Я вспомнил ужас в глазах Бренды… безысходный первобытный ужас. Вспомнил ужас, который изобразила на своем лице Магда, показывая, как сыграла бы роль убийцы. София не стала бы впадать в панику, но она была реалистом и полностью отдавала себе отчет в том, что завещание Леонидиса бросит подозрение на нее. Теперь я лучше понимал (а может быть, мне только казалось, что понимал) причину ее отказа от помолвки со мной и ее настойчивую просьбу, чтобы я докопался до истины, потому что ей могла помочь только правда. Я вспомнил, с какой горячностью, близкой к отчаянию, она это говорила.

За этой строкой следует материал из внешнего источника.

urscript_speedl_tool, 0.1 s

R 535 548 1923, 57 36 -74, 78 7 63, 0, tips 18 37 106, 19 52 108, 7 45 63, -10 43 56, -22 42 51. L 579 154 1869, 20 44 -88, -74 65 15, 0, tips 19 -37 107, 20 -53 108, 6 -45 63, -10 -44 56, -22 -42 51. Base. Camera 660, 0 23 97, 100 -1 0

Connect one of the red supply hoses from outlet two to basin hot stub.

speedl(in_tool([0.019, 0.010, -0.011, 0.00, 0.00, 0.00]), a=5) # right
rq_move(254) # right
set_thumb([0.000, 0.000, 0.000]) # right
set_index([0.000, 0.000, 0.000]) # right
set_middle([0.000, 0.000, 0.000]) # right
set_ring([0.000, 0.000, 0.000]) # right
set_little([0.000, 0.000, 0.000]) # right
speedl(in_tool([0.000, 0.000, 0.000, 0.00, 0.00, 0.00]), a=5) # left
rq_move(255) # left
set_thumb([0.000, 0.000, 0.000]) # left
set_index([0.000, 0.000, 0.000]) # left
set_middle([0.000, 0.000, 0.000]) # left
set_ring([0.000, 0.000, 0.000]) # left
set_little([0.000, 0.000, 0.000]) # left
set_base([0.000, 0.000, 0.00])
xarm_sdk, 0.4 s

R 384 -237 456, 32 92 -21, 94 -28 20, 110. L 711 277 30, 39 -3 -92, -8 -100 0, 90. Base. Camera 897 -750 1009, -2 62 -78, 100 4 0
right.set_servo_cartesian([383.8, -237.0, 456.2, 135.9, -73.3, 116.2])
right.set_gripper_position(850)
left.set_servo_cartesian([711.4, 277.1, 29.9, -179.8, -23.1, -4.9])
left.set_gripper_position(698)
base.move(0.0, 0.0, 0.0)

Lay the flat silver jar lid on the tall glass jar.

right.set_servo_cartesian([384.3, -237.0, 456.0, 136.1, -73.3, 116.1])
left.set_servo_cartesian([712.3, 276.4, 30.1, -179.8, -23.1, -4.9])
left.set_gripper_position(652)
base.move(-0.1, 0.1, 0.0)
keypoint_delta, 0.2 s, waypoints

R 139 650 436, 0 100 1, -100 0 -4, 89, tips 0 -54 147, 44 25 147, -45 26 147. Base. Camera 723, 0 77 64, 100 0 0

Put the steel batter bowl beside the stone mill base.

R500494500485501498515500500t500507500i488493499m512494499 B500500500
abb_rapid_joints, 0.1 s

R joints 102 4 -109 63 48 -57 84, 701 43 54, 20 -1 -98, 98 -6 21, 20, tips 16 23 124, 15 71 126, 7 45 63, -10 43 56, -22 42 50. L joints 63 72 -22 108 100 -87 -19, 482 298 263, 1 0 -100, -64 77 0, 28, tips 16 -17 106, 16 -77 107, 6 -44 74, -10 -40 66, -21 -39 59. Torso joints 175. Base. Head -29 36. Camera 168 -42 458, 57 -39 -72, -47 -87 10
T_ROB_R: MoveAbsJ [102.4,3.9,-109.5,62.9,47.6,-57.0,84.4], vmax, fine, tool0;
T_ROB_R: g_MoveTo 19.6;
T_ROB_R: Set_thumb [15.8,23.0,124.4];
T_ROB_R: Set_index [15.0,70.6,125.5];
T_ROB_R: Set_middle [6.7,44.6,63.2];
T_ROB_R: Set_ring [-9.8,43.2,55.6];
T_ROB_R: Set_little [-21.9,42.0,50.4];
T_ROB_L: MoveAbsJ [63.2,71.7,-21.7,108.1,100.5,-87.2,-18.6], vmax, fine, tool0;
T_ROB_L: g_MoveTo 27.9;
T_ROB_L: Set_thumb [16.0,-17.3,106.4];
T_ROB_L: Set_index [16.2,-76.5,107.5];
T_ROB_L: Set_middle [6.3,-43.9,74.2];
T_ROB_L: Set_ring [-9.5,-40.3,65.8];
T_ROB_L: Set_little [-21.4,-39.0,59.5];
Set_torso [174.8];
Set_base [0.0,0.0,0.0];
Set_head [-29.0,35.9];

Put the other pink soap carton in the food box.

Мы повернули назад и пошли по направлению к дому, и тут неожиданно мне вспомнилось еще кое-что из того, что она тогда сказала.
Она сказала: «Я думаю, что тоже могла бы убить кого-нибудь», добавив затем: «Но, конечно, если бы игра стоила свеч».
Глава XXI
Из-за поворота дорожки, проложенной в альпинарии, энергичной походкой к нам приближались Роджер и Клеменси. Мешковатый твидовый костюм Роджера был ему куда больше к лицу, чем городская одежда. Он, казалось, был в радостном возбуждении. Клеменси хмурилась.
— Привет, парочка! — воскликнул Роджер. — Наконец-то! Мне уж стало казаться, что они никогда не соберутся арестовать эту злодейку. Не понимаю, почему они выжидали так долго? Ну теперь-то она арестована… а заодно и это ничтожество — ее приятель… надеюсь, что их обоих вздернут на виселицу.
Клеменси нахмурилась еще сильнее.
— Не будь таким варваром, Роджер, — сказала она.
— Варваром? Что за вздор! Совершено преднамеренное хладнокровное убийство беспомощного доверчивого старого человека… и когда я радуюсь, что убийцы схвачены и понесут наказание, меня называют варваром! Уверяю вас, что охотно задушил бы эту женщину своими руками.
— Вы ведь были рядом, когда за ней приехала полиция? Как она это восприняла?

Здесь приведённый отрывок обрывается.